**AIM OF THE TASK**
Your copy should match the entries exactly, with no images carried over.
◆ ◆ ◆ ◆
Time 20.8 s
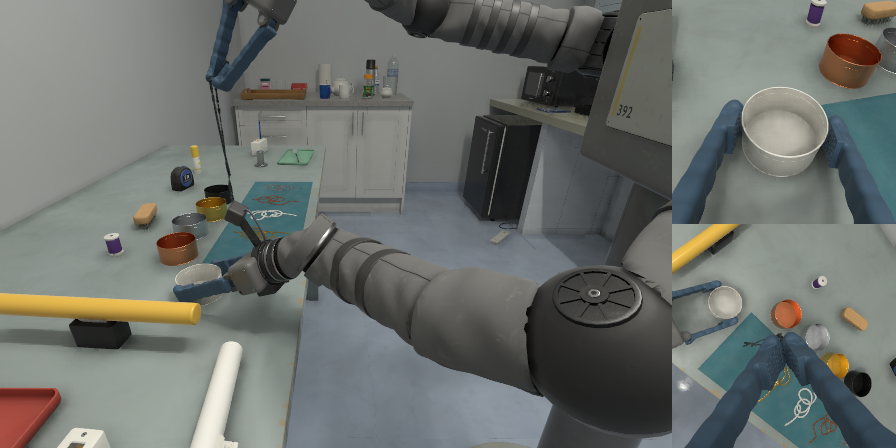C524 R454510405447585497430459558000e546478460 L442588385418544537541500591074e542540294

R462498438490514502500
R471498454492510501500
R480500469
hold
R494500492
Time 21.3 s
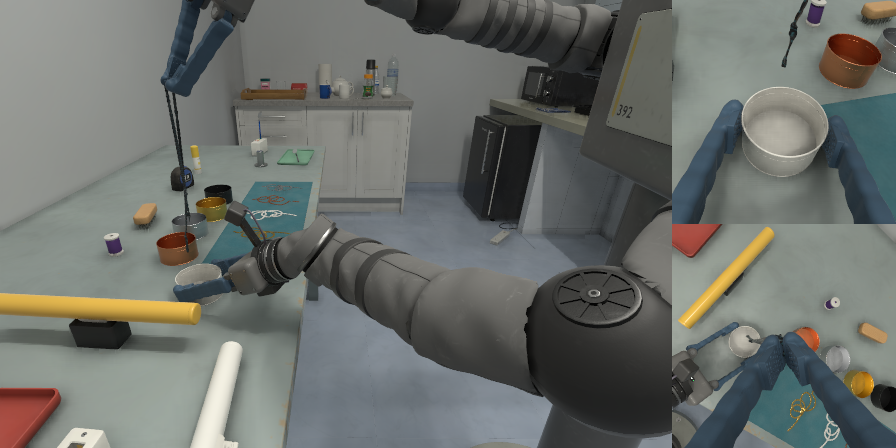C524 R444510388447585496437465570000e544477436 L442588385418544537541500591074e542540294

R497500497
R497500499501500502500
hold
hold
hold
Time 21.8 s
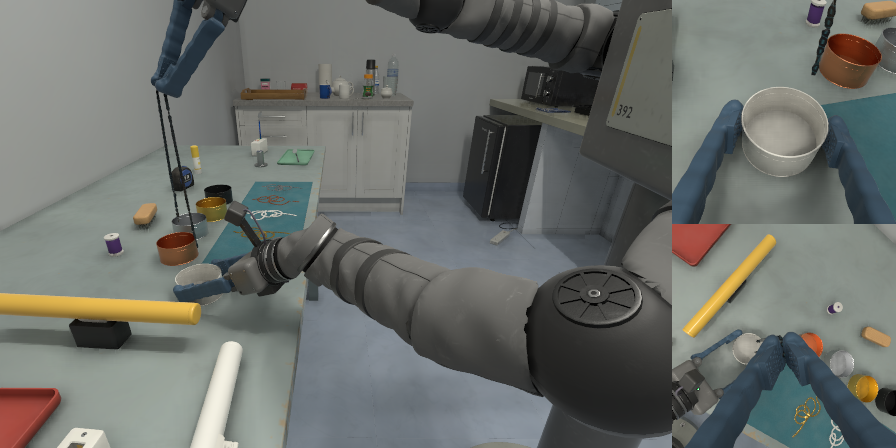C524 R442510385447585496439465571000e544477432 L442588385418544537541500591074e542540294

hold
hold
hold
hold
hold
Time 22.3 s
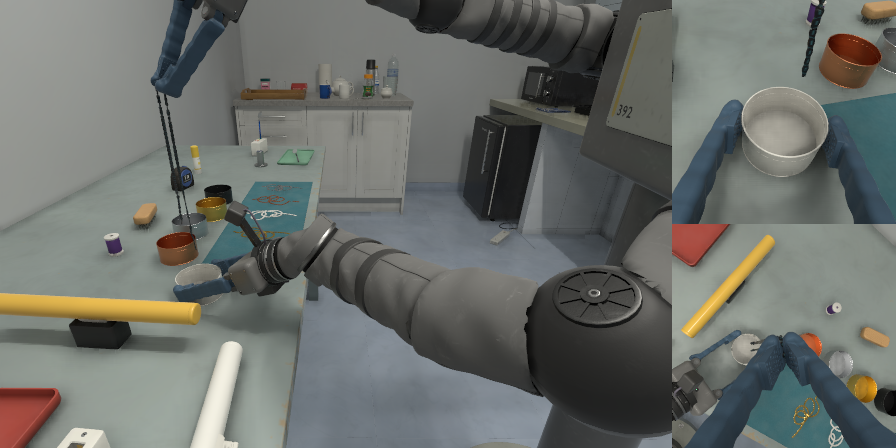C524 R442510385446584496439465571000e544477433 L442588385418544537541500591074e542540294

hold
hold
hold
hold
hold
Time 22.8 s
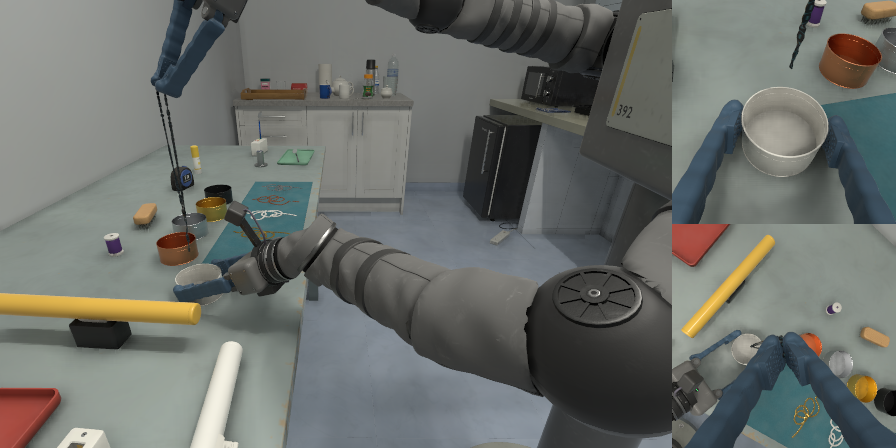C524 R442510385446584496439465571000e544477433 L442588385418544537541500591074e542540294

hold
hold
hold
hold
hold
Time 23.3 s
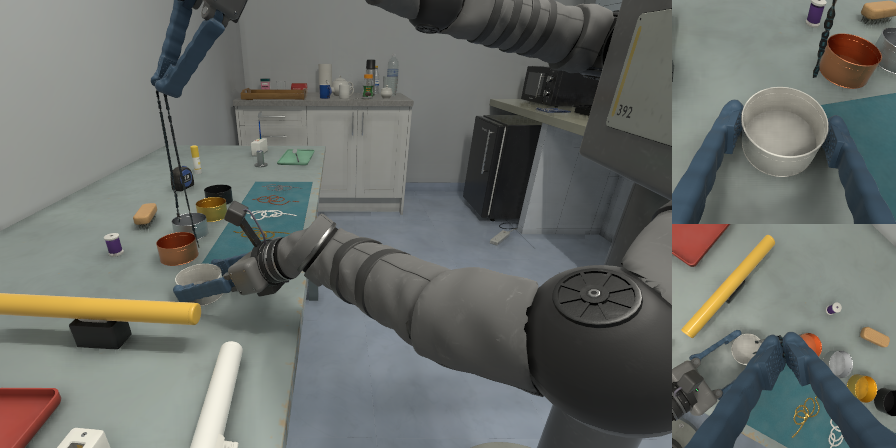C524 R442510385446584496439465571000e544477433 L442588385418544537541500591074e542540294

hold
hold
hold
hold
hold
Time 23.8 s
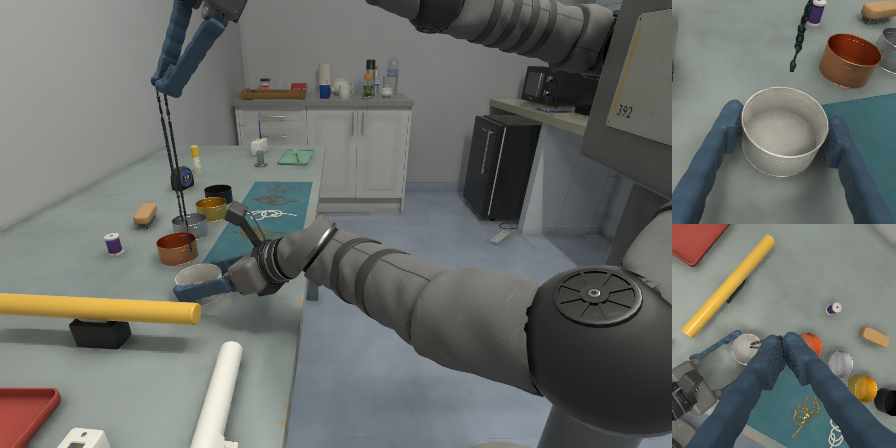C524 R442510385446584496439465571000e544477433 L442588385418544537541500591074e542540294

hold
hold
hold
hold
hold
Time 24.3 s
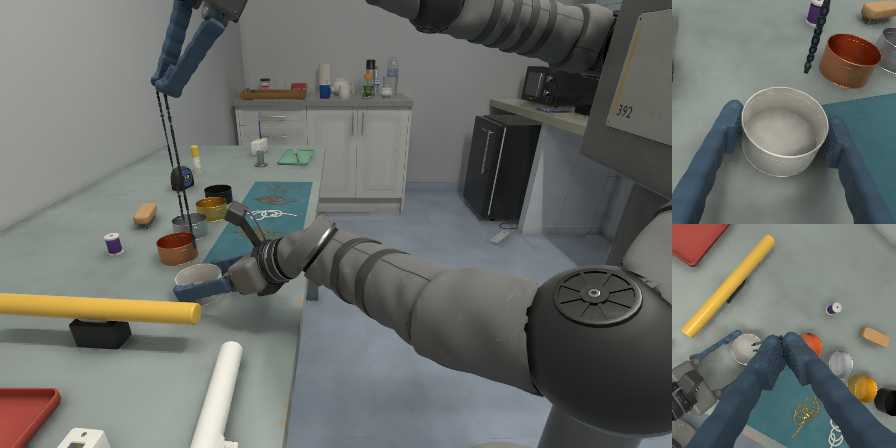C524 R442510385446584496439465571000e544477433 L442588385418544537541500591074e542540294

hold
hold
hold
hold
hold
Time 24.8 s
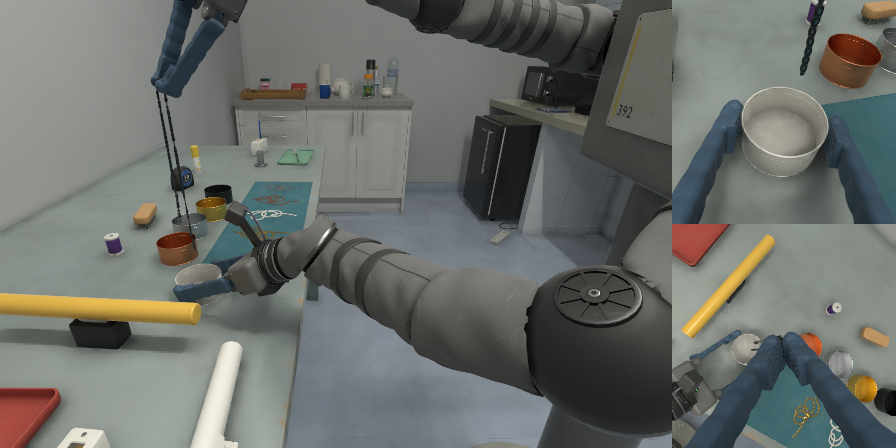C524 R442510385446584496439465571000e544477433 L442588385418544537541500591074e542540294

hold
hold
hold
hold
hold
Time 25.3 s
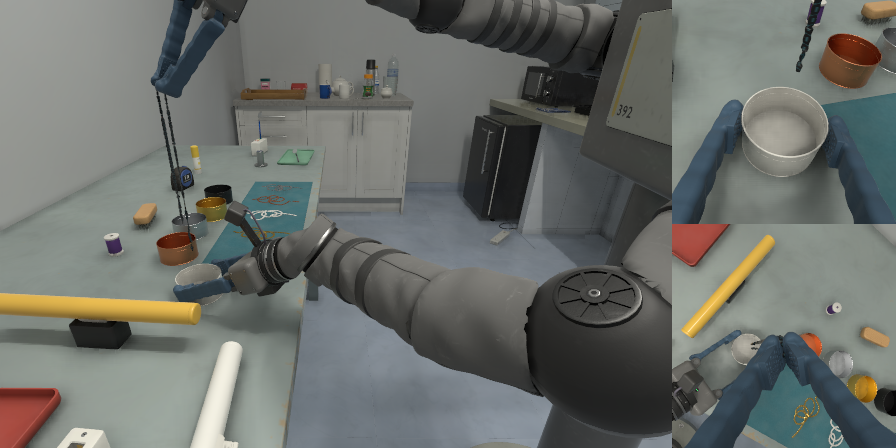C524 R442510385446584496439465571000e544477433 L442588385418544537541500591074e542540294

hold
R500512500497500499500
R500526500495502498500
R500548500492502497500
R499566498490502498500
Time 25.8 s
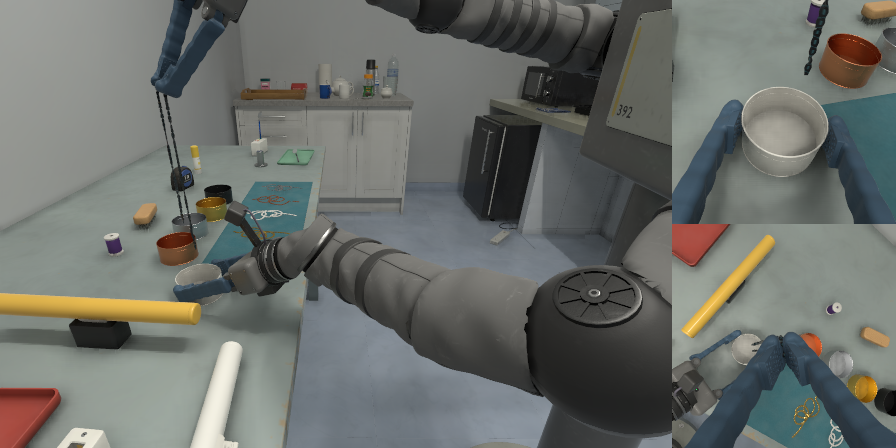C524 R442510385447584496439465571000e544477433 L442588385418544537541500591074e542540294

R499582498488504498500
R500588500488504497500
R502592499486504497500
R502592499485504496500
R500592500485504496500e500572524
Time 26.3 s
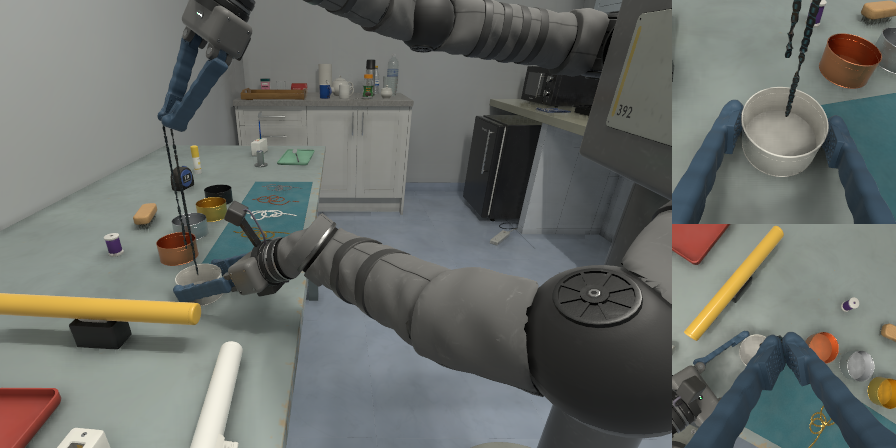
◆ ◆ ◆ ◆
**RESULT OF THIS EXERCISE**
Time 20.8 s
C524 R454510405447585497430459558000e546478460 L442588385418544537541500591074e542540294

R462498438490514502500
R471498454492510501500
R480500469
hold
R494500492
Time 21.3 s
C524 R444510388447585496437465570000e544477436 L442588385418544537541500591074e542540294

R497500497
R497500499501500502500
hold
hold
hold
Time 21.8 s
C524 R442510385447585496439465571000e544477432 L442588385418544537541500591074e542540294

hold
hold
hold
hold
hold
Time 22.3 s
C524 R442510385446584496439465571000e544477433 L442588385418544537541500591074e542540294

hold
hold
hold
hold
hold
Time 22.8 s
C524 R442510385446584496439465571000e544477433 L442588385418544537541500591074e542540294

hold
hold
hold
hold
hold
Time 23.3 s
C524 R442510385446584496439465571000e544477433 L442588385418544537541500591074e542540294

hold
hold
hold
hold
hold
Time 23.8 s
C524 R442510385446584496439465571000e544477433 L442588385418544537541500591074e542540294

hold
hold
hold
hold
hold
Time 24.3 s
C524 R442510385446584496439465571000e544477433 L442588385418544537541500591074e542540294

hold
hold
hold
hold
hold
Time 24.8 s
C524 R442510385446584496439465571000e544477433 L442588385418544537541500591074e542540294

hold
hold
hold
hold
hold
Time 25.3 s
C524 R442510385446584496439465571000e544477433 L442588385418544537541500591074e542540294

hold
R500512500497500499500
R500526500495502498500
R500548500492502497500
R499566498490502498500
Time 25.8 s
C524 R442510385447584496439465571000e544477433 L442588385418544537541500591074e542540294

R499582498488504498500
R500588500488504497500
R502592499486504497500
R502592499485504496500
R500592500485504496500e500572524
Time 26.3 s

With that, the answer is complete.